True Fiction
by Lee Goldberg
★★★★★
I almost DNF’d, then I realized right before my brain broke that …
True Fiction is a spoof. I thought you should know that right off the bat, since I was a little slow catching on and was really wondering. I might blame that on starting this book at 2:45 am and the fact it was listed as a thriller, but… maybe I was just slow. So, it’s a spoof – a very funny spoof/thriller. Think Naked Gun meets Jack Reacher meets Kingpin. Yes, True Fiction is replete with low brow humor, over the top sex scenes done for humor, tinfoil hats, sex dolls, cursing, puns and other word play, crude references, and yet more low brow humor. Amazingly enough, despite my awkward description, True Fiction is a really funny and sometimes silly story about a writer for a popular television show – about a cop who’s a plant that “can’t stand crime” – who thought up a really inventive terrorist scenario during a CIA event employing writers for television shows. Who else can think up original and crazy ideas that pull in the audience but those writers?
A few years later, Ian Ludlow writes novels about an (you got it) over-the-top James Bond-type spy who puts women into comas with his lovemaking. Ian’s on a book-signing tour when a plane crashes into Waikiki in a scenario that’s too close to Ian’s CIA terrorist plot to be coincidence. What Ian doesn’t know might get him killed, and what he doesn’t know – but he soon will – is that they’re already out to kill him. Not to mention, the audience for his terrorist scenario isn’t the one that he intended.
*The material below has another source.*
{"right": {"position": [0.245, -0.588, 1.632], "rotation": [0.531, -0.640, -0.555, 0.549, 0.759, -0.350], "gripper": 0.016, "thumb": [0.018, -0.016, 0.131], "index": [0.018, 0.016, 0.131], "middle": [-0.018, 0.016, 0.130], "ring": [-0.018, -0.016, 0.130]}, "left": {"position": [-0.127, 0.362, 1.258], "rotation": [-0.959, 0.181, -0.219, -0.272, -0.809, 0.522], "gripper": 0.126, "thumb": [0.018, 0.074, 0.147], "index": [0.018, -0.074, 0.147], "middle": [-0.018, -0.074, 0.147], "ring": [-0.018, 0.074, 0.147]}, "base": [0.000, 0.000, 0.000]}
Ian’s the last member of the writers dream team left alive. On the run with a dog walker and a paranoid ex-actor from the hit show, Hollywood and Vine, Ian must stay alive long enough to find out who’s really behind this dastardly plot. If he wants to see the closing credits, Ian must ask himself, “What would Straker do?”
Overall, this was a quirky fun read and I’m glad I chose it for my March Kindle First/First Reads. Recommended for those who want to laugh.
Edited to add: The technology, scenarios, and acts of terrorism in the book are unfortunately too real. While the circumstances, characterization, fighting, and personal actions of the characters are a spoof (well, and also the excerpts from the hero’s books), the overarching scenario has scarily believable elements.
Book description
When a passenger jet crashes onto the beaches of Waikiki, bestselling thriller writer Ian Ludlow knows the horrific tragedy wasn’t an accident.
Years before, the CIA enlisted Ian to dream up terrorism scenarios to prepare the government for nightmares they couldn’t imagine. Now one of those schemes has come true, and Ian is the only person alive who knows how it was done…and who is behind the plot. That makes him too dangerous to live.
Ian goes on the run, sweeping up an innocent bystander in his plight—Margo French, a dog walker and aspiring singer. They are pursued by assassins and an all-seeing global-intelligence network that won’t stop until Ian and Margo are dead. Ian has written thrillers like this before, but this time he doesn’t know how it’s going to end—or if he will be alive to find out.